At this point, I guess they decided to finally have a movie take place after Judgment Day. This was also supposed to kick off a new trilogy with stars Christian Bale and Bryce Dallas Howard, contractually attached to two sequels. None of that panned out, however, as Bale wasn’t this franchise’s savior, despite The Dark Knight coming out less than a year before this.
I remember people being stoked when Bale was cast as an adult, war-weathered John Connor. But the fact of the matter is that he was boring as hell, way too dry and looked just as bored in the film as the audience did watching it. Where was that emotion from his famous meltdown from the set that became a massive meme during this movie’s production?
No one else really seemed like they wanted to be there either, except for Anton Yelchin, who actually put some passion into the role of a young Kyle Reese. Yelchin was the best thing in the film and unfortunately his role was greatly cut down from the original script, as Bale joined the cast later and had the film reworked to feature him more.
Sam Worthington, a guy I don’t like in anything, was so lifeless that it was fitting that his character was actually already dead.
The film looks as dull as its actors’ faces. It was filmed in a boring desert with late ’90s style edgy boi lens filters that tried to add some grit but the film ended up looking like a straight-to-DVD low budget ’00s Jean-Claude Van Damme flick instead of a tent-pole blockbuster with a 200 million dollar budget.
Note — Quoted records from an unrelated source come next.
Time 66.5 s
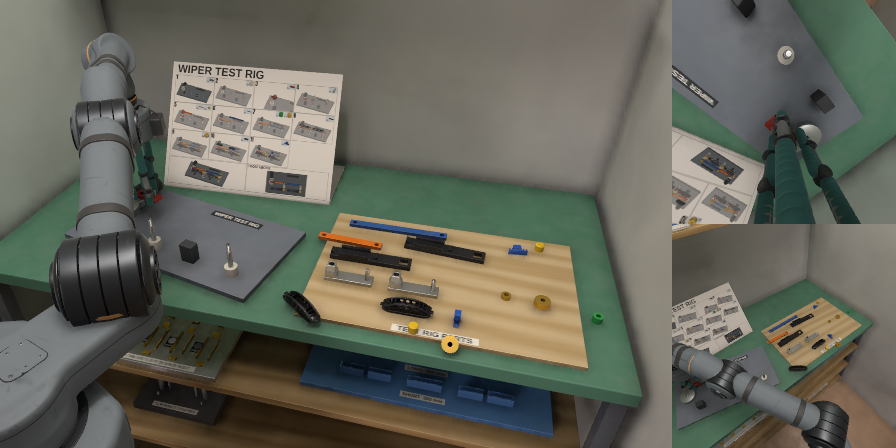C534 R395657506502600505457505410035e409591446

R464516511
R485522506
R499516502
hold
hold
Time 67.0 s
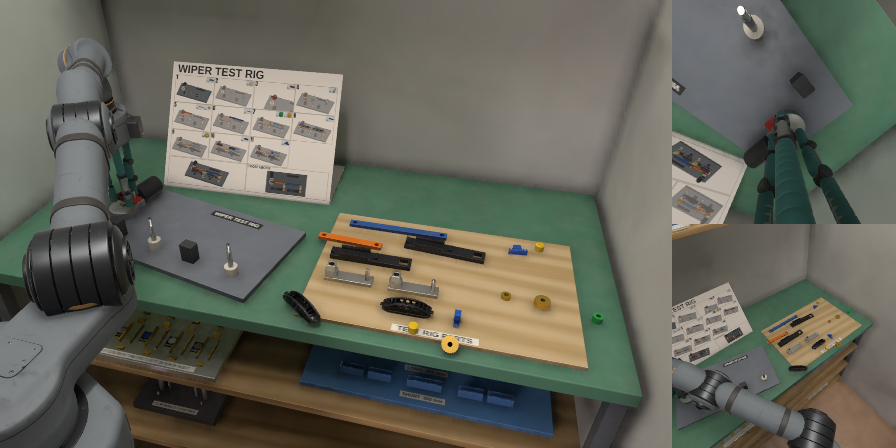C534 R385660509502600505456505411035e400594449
The big finale sends John Connor into a Terminator factory where he faces off with a Terminator that looks like Arnold Schwarzenegger. It isn’t really Arnold, however, it’s just another actor with a really bad Arnold CGI face superimposed over his visage. This shit looked so bad that they shouldn’t have done it or wasted money on it in the first place. Just use the jacked actor to play the big cyborg. It was distracting as hell, takes you out of the movie and it looked worse than facial CGI effects from almost a decade prior.
I’m done. Fuck this movie. I doubt I’ll ever watch it again. I only watched it this time in an effort to review it before going on to the latest film in the shitty saga, Terminator: Dark Fate. I’ll watch and review that one in the fairly near future.
Pairs well with: the other shitty Terminator movies, so everything after Judgment Day.